When Jesus was tempted, his reaction was to rely on what God said was true. This account is given in a couple of the gospels. When the enemy lied to him, Jesus’ response was, “No, here is the truth—what God says.” Jesus response was one of trust.

See, real victory is not beating an opponent. Real victory is never being affected by your opponent in the first place. When you let yourself be affected by your opponent, then you will have to fight him. If you just ignore him, then there will be no fight.

This is important because when you are fighting, it is taking your time and your energy to do so—time and energy that SHOULD be employed in doing the productive things that you are created and called to do. Fighting is simply a diversion from productivity.

The important point in all of this, that goes with everything else I have said in this book, is this—teach your kids how to trust. Instill and literally build this trait inside of them their entire lives. Build it inside of them intentionally, the entire time that they are in your care, so that it becomes their natural way of operating. Do this for them so that they trust naturally, so that they don’t have to ever even think about it—they just do it, naturally—and this will save them WORLDS of heartache when they are grown adults.


And, on a related note, this is why we are admonished over and over again in the Bible to not judge people. Because we really have no idea how a person came to be involved in whatever "sin" they are involved in. I love it in Romans 1 where Paul states that, "we know that the judgment of God for those practicing such things is according to the truth" whereas our judgment is not according to the truth, because we cannot see or know all of these things that go on inside of human beings like God can, and does!

Friday, July 16, 2010

The Four Most Important Things In The World

The four most important things in the world are as follows--love, trust, responsibility and freedom. And, to get even a little more specific--not only is love the most important thing in the world, obviously, but the ABILITY TO RECEIVE LOVE, is the most important thing in the world.

This quality must be built inside of you while you are a child. This is because when you are a child, you are in formation mode. Just as your body is forming, and using all of the ingredients that are fed into it to do so, so it is when your soul is forming; it is using all of the ingredients that are fed into it.

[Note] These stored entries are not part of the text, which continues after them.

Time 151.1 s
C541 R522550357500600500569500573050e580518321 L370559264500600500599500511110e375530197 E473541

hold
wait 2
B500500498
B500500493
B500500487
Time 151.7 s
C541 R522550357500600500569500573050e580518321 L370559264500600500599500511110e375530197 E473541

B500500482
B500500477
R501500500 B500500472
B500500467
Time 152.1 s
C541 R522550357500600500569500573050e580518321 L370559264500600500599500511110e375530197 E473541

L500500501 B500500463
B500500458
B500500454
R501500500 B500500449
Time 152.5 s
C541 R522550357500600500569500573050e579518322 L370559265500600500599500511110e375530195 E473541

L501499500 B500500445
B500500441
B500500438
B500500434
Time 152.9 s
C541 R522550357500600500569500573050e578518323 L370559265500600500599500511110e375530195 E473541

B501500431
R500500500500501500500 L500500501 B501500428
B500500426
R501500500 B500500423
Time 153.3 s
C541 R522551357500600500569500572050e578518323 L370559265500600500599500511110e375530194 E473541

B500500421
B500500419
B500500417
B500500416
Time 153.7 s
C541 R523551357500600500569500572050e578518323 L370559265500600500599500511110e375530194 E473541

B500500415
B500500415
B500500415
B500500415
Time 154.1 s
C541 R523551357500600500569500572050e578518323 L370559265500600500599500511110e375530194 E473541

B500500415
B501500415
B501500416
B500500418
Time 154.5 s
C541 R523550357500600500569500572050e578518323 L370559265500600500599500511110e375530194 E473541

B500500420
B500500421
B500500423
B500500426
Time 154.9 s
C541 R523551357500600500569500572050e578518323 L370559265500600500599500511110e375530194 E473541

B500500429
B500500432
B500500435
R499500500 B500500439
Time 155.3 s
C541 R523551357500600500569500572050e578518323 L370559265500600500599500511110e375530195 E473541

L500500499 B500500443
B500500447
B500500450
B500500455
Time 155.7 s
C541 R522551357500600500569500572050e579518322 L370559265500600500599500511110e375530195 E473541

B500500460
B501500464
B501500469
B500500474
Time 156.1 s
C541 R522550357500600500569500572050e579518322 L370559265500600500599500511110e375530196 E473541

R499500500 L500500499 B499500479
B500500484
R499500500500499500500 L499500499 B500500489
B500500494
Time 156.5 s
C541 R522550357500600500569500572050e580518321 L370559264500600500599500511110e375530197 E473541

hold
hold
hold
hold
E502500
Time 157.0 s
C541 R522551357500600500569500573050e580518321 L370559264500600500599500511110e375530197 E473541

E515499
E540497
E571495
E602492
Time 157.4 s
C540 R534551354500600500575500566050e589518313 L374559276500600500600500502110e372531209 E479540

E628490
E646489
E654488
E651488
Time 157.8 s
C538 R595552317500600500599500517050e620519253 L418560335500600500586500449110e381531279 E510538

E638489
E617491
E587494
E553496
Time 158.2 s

If it is consistently fed love, taught to trust, and gradually but consistently taught responsibility, then that is going to be the makeup of that person. When you reach adulthood, you are going to naturally, without thinking about it, walk around receiving love, trusting, and being responsible, which includes being able to handle freedom.

The point--if you are already walking around doing these things, be grateful. If you are struggling with any of them, realize why and choose to grow in them now. And, most importantly of all, TEACH YOUR CHILDREN THESE FOUR THINGS. Teach them: how to receive love, by loving them consistently: how to trust, by providing them an atmosphere of safety: how to be responsible, by consistently providing them opportunities to be responsible for themselves (age appropriate, of course): and how to be free, by, again, providing them opportunities to practice responsibility.